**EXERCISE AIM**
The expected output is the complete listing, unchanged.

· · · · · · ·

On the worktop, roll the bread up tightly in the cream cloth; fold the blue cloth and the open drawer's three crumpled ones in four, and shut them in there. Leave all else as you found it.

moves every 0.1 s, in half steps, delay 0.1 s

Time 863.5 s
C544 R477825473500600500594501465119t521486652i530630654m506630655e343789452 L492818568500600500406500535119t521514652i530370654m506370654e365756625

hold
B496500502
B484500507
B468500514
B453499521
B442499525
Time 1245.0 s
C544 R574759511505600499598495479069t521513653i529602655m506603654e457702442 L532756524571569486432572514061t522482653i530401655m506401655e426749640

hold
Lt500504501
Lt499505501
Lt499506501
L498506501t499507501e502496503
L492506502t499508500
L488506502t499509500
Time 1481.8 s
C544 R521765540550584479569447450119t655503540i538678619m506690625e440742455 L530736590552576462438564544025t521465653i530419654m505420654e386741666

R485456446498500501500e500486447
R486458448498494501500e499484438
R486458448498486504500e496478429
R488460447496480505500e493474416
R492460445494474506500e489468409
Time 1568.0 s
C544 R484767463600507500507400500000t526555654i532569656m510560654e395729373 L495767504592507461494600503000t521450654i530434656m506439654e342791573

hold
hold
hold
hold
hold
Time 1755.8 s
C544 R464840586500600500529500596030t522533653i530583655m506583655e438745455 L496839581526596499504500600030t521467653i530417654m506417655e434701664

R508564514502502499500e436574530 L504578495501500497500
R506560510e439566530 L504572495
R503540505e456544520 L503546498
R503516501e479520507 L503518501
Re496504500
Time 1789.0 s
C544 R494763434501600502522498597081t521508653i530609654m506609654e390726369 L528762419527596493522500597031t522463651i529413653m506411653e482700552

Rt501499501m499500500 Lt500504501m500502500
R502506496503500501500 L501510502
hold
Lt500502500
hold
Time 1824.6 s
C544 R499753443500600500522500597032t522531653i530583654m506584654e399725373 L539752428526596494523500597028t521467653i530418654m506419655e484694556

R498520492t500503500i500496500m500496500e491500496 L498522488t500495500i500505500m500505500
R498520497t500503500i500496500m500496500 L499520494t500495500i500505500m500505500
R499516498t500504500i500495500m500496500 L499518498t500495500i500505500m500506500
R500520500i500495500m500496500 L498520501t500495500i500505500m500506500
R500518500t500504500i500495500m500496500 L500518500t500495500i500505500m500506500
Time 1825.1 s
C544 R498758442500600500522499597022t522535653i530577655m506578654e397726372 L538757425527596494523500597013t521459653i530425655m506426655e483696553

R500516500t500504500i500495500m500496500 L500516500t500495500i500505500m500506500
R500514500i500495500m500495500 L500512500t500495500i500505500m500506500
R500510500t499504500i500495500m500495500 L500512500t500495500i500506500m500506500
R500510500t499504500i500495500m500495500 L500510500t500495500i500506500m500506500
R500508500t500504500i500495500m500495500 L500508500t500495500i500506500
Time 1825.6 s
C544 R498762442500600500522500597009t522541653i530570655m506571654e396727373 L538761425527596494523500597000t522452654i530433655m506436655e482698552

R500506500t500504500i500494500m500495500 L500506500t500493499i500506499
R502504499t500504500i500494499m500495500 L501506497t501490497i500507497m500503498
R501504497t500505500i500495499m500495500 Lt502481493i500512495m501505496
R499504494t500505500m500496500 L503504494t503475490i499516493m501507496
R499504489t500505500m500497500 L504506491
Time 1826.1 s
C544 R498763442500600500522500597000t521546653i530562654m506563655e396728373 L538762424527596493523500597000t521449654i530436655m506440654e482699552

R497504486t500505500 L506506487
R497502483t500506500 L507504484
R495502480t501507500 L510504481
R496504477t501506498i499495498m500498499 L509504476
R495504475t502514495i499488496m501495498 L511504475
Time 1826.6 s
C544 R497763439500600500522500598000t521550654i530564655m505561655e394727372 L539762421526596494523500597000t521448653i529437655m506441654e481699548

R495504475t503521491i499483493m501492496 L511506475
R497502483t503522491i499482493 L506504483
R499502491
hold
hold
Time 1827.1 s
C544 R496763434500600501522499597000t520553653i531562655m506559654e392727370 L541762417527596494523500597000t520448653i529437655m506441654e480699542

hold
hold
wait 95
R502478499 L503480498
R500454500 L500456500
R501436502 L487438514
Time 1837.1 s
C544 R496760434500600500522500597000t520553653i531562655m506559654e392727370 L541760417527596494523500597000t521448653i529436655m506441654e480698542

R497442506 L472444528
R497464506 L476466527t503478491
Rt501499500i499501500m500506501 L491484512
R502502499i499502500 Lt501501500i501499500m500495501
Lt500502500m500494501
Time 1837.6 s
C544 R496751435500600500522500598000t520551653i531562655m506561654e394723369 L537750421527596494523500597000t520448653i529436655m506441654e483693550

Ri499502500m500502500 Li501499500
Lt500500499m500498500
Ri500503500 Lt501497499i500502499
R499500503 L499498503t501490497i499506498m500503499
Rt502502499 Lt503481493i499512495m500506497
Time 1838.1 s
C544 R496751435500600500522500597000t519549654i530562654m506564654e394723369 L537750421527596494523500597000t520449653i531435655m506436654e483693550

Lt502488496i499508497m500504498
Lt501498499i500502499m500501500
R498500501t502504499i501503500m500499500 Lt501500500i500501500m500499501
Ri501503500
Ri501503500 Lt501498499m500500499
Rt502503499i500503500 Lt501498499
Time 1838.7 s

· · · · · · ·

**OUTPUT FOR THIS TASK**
On the worktop, roll the bread up tightly in the cream cloth; fold the blue cloth and the open drawer's three crumpled ones in four, and shut them in there. Leave all else as you found it.

moves every 0.1 s, in half steps, delay 0.1 s

Time 863.5 s
C544 R477825473500600500594501465119t521486652i530630654m506630655e343789452 L492818568500600500406500535119t521514652i530370654m506370654e365756625

hold
B496500502
B484500507
B468500514
B453499521
B442499525
Time 1245.0 s
C544 R574759511505600499598495479069t521513653i529602655m506603654e457702442 L532756524571569486432572514061t522482653i530401655m506401655e426749640

hold
Lt500504501
Lt499505501
Lt499506501
L498506501t499507501e502496503
L492506502t499508500
L488506502t499509500
Time 1481.8 s
C544 R521765540550584479569447450119t655503540i538678619m506690625e440742455 L530736590552576462438564544025t521465653i530419654m505420654e386741666

R485456446498500501500e500486447
R486458448498494501500e499484438
R486458448498486504500e496478429
R488460447496480505500e493474416
R492460445494474506500e489468409
Time 1568.0 s
C544 R484767463600507500507400500000t526555654i532569656m510560654e395729373 L495767504592507461494600503000t521450654i530434656m506439654e342791573

hold
hold
hold
hold
hold
Time 1755.8 s
C544 R464840586500600500529500596030t522533653i530583655m506583655e438745455 L496839581526596499504500600030t521467653i530417654m506417655e434701664

R508564514502502499500e436574530 L504578495501500497500
R506560510e439566530 L504572495
R503540505e456544520 L503546498
R503516501e479520507 L503518501
Re496504500
Time 1789.0 s
C544 R494763434501600502522498597081t521508653i530609654m506609654e390726369 L528762419527596493522500597031t522463651i529413653m506411653e482700552

Rt501499501m499500500 Lt500504501m500502500
R502506496503500501500 L501510502
hold
Lt500502500
hold
Time 1824.6 s
C544 R499753443500600500522500597032t522531653i530583654m506584654e399725373 L539752428526596494523500597028t521467653i530418654m506419655e484694556

R498520492t500503500i500496500m500496500e491500496 L498522488t500495500i500505500m500505500
R498520497t500503500i500496500m500496500 L499520494t500495500i500505500m500505500
R499516498t500504500i500495500m500496500 L499518498t500495500i500505500m500506500
R500520500i500495500m500496500 L498520501t500495500i500505500m500506500
R500518500t500504500i500495500m500496500 L500518500t500495500i500505500m500506500
Time 1825.1 s
C544 R498758442500600500522499597022t522535653i530577655m506578654e397726372 L538757425527596494523500597013t521459653i530425655m506426655e483696553

R500516500t500504500i500495500m500496500 L500516500t500495500i500505500m500506500
R500514500i500495500m500495500 L500512500t500495500i500505500m500506500
R500510500t499504500i500495500m500495500 L500512500t500495500i500506500m500506500
R500510500t499504500i500495500m500495500 L500510500t500495500i500506500m500506500
R500508500t500504500i500495500m500495500 L500508500t500495500i500506500
Time 1825.6 s
C544 R498762442500600500522500597009t522541653i530570655m506571654e396727373 L538761425527596494523500597000t522452654i530433655m506436655e482698552

R500506500t500504500i500494500m500495500 L500506500t500493499i500506499
R502504499t500504500i500494499m500495500 L501506497t501490497i500507497m500503498
R501504497t500505500i500495499m500495500 Lt502481493i500512495m501505496
R499504494t500505500m500496500 L503504494t503475490i499516493m501507496
R499504489t500505500m500497500 L504506491
Time 1826.1 s
C544 R498763442500600500522500597000t521546653i530562654m506563655e396728373 L538762424527596493523500597000t521449654i530436655m506440654e482699552

R497504486t500505500 L506506487
R497502483t500506500 L507504484
R495502480t501507500 L510504481
R496504477t501506498i499495498m500498499 L509504476
R495504475t502514495i499488496m501495498 L511504475
Time 1826.6 s
C544 R497763439500600500522500598000t521550654i530564655m505561655e394727372 L539762421526596494523500597000t521448653i529437655m506441654e481699548

R495504475t503521491i499483493m501492496 L511506475
R497502483t503522491i499482493 L506504483
R499502491
hold
hold
Time 1827.1 s
C544 R496763434500600501522499597000t520553653i531562655m506559654e392727370 L541762417527596494523500597000t520448653i529437655m506441654e480699542

hold
hold
wait 95
R502478499 L503480498
R500454500 L500456500
R501436502 L487438514
Time 1837.1 s
C544 R496760434500600500522500597000t520553653i531562655m506559654e392727370 L541760417527596494523500597000t521448653i529436655m506441654e480698542

R497442506 L472444528
R497464506 L476466527t503478491
Rt501499500i499501500m500506501 L491484512
R502502499i499502500 Lt501501500i501499500m500495501
Lt500502500m500494501
Time 1837.6 s
C544 R496751435500600500522500598000t520551653i531562655m506561654e394723369 L537750421527596494523500597000t520448653i529436655m506441654e483693550

Ri499502500m500502500 Li501499500
Lt500500499m500498500
Ri500503500 Lt501497499i500502499
R499500503 L499498503t501490497i499506498m500503499
Rt502502499 Lt503481493i499512495m500506497
Time 1838.1 s
C544 R496751435500600500522500597000t519549654i530562654m506564654e394723369 L537750421527596494523500597000t520449653i531435655m506436654e483693550

Lt502488496i499508497m500504498
Lt501498499i500502499m500501500
R498500501t502504499i501503500m500499500 Lt501500500i500501500m500499501
Ri501503500
Ri501503500 Lt501498499m500500499
Rt502503499i500503500 Lt501498499
Time 1838.7 s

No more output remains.